KumoScale software manages all system functionality, enabling the creation of networked storage nodes that can be immediately deployed at scale – delivering improved utilization of NVMe SSDs by allowing them to be shared. Additionally, KumoScale paves the way to more efficient use of compute nodes via dynamic orchestration and enables performance storage for container orchestration frameworks such as Kubernetes – and can be adapted to in-house developed provisioning systems.

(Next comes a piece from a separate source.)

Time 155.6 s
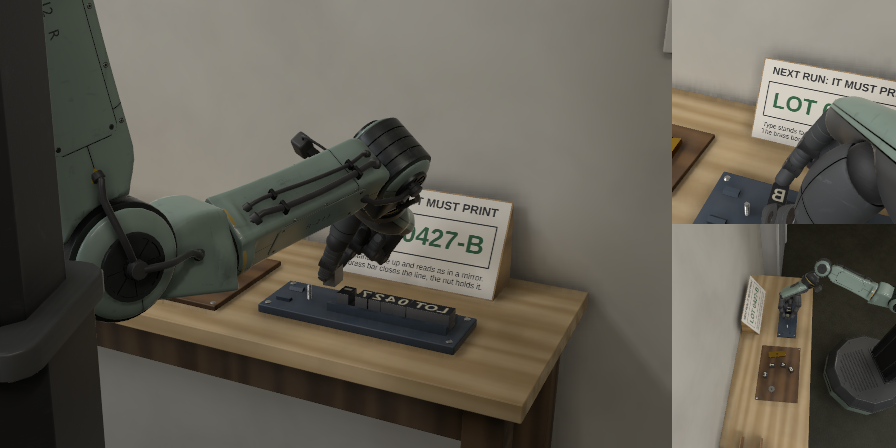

Commenting on KumoScale’s ability to enable improved server and SSD capacity utilization while lending revenue agility, Eric Burgener, research VP, storage in enterprise platforms, storage and network infrastructure group, IDC, noted: “For many cloud deployments, CPU and storage bottlenecks have hampered performance and storage scalability. Toshiba’s KumoScale software provides increased efficiencies in CapEx and application flexibility. New cloud-based architectures running real-time analytics, financial applications and NoSQL databases can leverage disaggregated NVMe-oF to alleviate these bottlenecks – and gain the full benefit of containerized, orchestrated environments.”
In collaboration with Portworx, Inc., a cloud native storage management solution for Kubernetes, KumoScale provides a solution for making containerized big data, fast data and machine learning workloads easier to manage and higher performing. Portworx provides Kubernetes storage that is dynamically provisioned, highly available, automatically backed-up and enables multi-cloud workflows. Running Portworx volumes on top of KumoScale’s target namespaces enables the raw performance of NVMe to be efficiently and flexibly configured under the leading orchestration framework – which is an industry first.
“The joint TMA and Portworx solution represents the first standards-compliant integration of Kubernetes container orchestration with an NVMe-oF storage target,” noted Eric Han, VP, product management, Portworx. “The ability to run containerized workloads in a fully automated manner with the performance of NVMe-oF will enable a new level of performance and elasticity for data center scale container users.“
TMA and Portworx will jointly demonstrate KumoScale at OCP at the San Jose Convention Center from March 20-21.